Releasing his hold on her, he stepped back. And just like that, all the messages his face had been transmitting were gone. Wiped clean. “Better now?” He sounded casual, uninvolved.
“Much,” she said, not sure what was going on, but suddenly feeling foolish. “Um, look, you probably have other things to do. I’m going to finish straightening up.”
“What things do I have to do?”
“I don’t know. I’m keeping you, I’m sure.”
“Nope.” Grinning, he rubbed his hands together. “What room do you want to work on next?”
If she lived to be one hundred years old, she would never, ever understand men. He’d held her, then pushed her away. She’d told him he could go; he’d decided he didn’t want to. And they said women were the flighty sex.
“The back bedroom, I guess. It’s Mom’s room. They didn’t touch mine.”

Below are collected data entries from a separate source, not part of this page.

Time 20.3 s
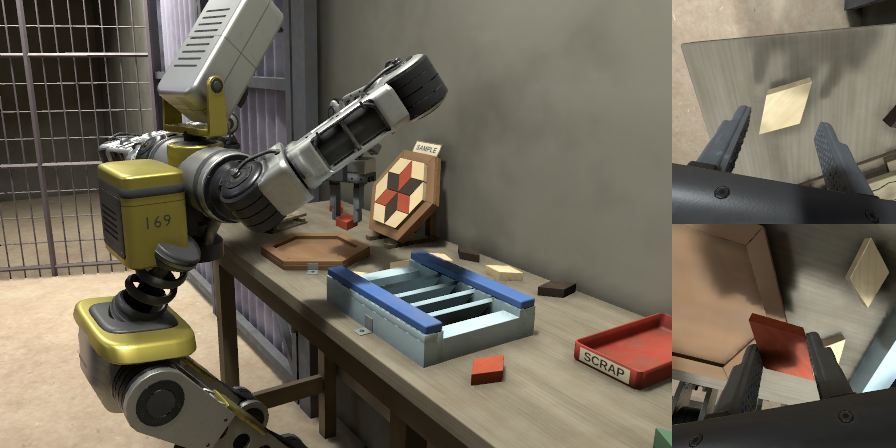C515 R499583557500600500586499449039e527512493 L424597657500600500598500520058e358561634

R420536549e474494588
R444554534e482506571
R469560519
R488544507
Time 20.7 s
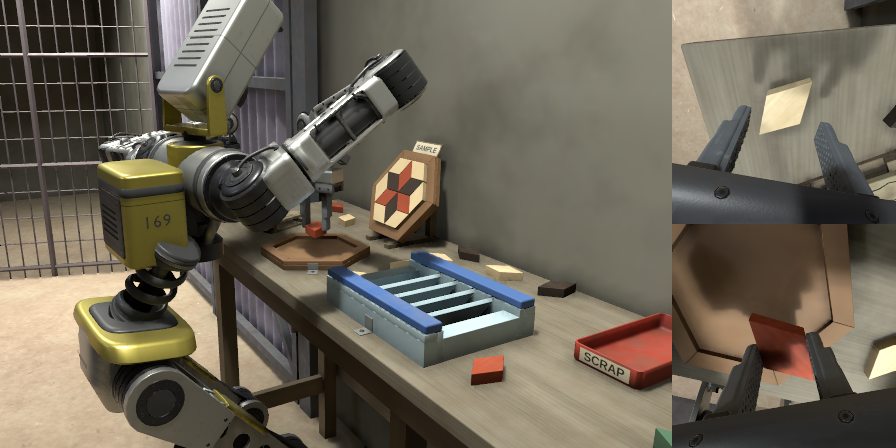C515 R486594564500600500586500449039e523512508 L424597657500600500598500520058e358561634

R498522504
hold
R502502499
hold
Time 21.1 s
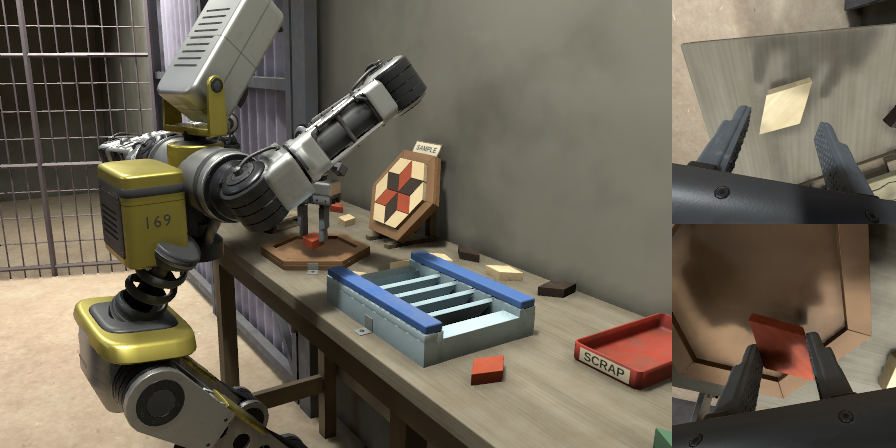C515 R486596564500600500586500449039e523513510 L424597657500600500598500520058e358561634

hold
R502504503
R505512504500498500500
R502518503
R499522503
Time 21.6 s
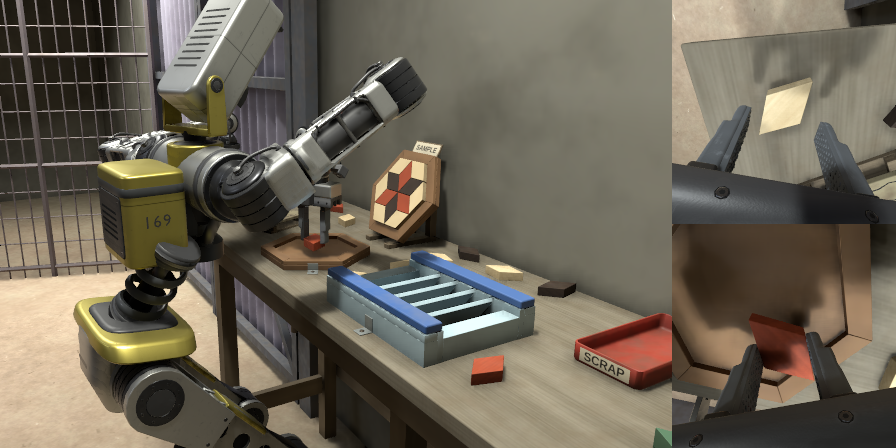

Together, they removed the sheets and blankets, got new ones and made the bed, Will on one side, Lou on the other. Tucking in the blanket, each made his way around to the foot of the bed and when they met there, their hips bumped momentarily. As one, they straightened up and faced each other.
Way too aware of him, she averted her gaze to her feet, but felt his eyes on her. Neither of them spoke. Heat emanated from Will’s body. She was aware of it, just as she was aware of that pine-shaving-soap smell of his and the fluttery sensation in various private parts of her body.
Shyly, tentatively, she raised her gaze to meet his. This time, his eyes weren’t sending any mixed messages. The word smoldering came to mind as he looked at her. In the next moment, he’d pulled her to him and was kissing her, all over her face, forehead, eyelids, neck, and she was groaning as she felt her body’s lightning-quick sensual response.
“Lou,” he murmured, capturing her mouth and devouring it.